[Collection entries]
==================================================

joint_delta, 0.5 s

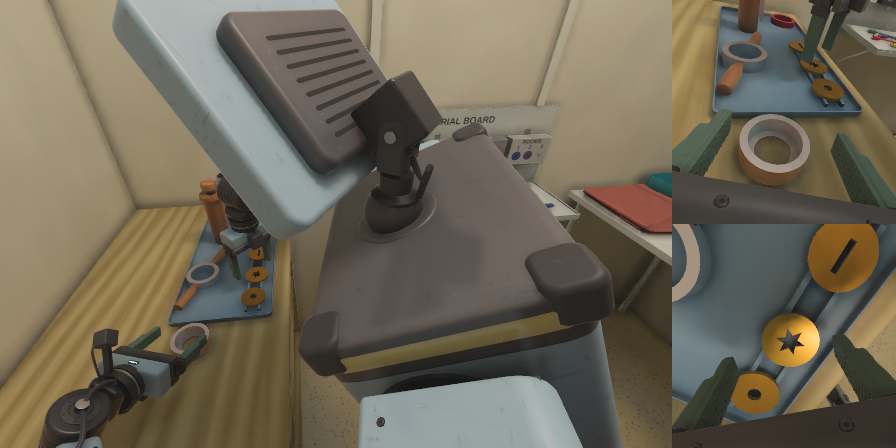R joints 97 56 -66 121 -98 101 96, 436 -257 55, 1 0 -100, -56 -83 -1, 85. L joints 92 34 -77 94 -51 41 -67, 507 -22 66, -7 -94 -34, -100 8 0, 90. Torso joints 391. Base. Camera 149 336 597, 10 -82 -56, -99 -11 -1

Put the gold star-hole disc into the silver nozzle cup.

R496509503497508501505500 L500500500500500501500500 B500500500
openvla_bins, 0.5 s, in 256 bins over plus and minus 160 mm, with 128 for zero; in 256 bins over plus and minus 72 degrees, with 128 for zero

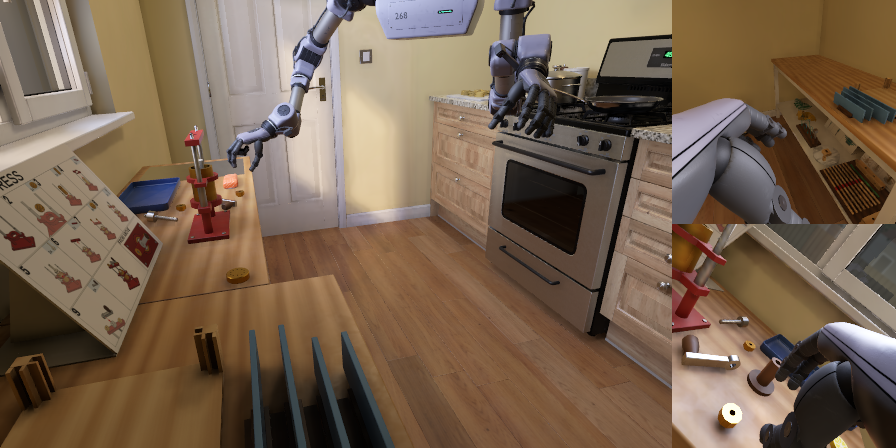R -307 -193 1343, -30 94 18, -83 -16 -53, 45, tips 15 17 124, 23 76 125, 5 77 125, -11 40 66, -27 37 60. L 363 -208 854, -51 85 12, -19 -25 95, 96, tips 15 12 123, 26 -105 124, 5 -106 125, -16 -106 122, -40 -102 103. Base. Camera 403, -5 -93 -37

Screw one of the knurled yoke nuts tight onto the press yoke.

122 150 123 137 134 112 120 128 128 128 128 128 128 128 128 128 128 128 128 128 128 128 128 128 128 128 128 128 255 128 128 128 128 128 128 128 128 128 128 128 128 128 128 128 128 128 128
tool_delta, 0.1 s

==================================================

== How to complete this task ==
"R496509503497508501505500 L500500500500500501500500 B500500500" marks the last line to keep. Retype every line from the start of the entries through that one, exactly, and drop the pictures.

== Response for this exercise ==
joint_delta, 0.5 s

R joints 97 56 -66 121 -98 101 96, 436 -257 55, 1 0 -100, -56 -83 -1, 85. L joints 92 34 -77 94 -51 41 -67, 507 -22 66, -7 -94 -34, -100 8 0, 90. Torso joints 391. Base. Camera 149 336 597, 10 -82 -56, -99 -11 -1

Put the gold star-hole disc into the silver nozzle cup.

R496509503497508501505500 L500500500500500501500500 B500500500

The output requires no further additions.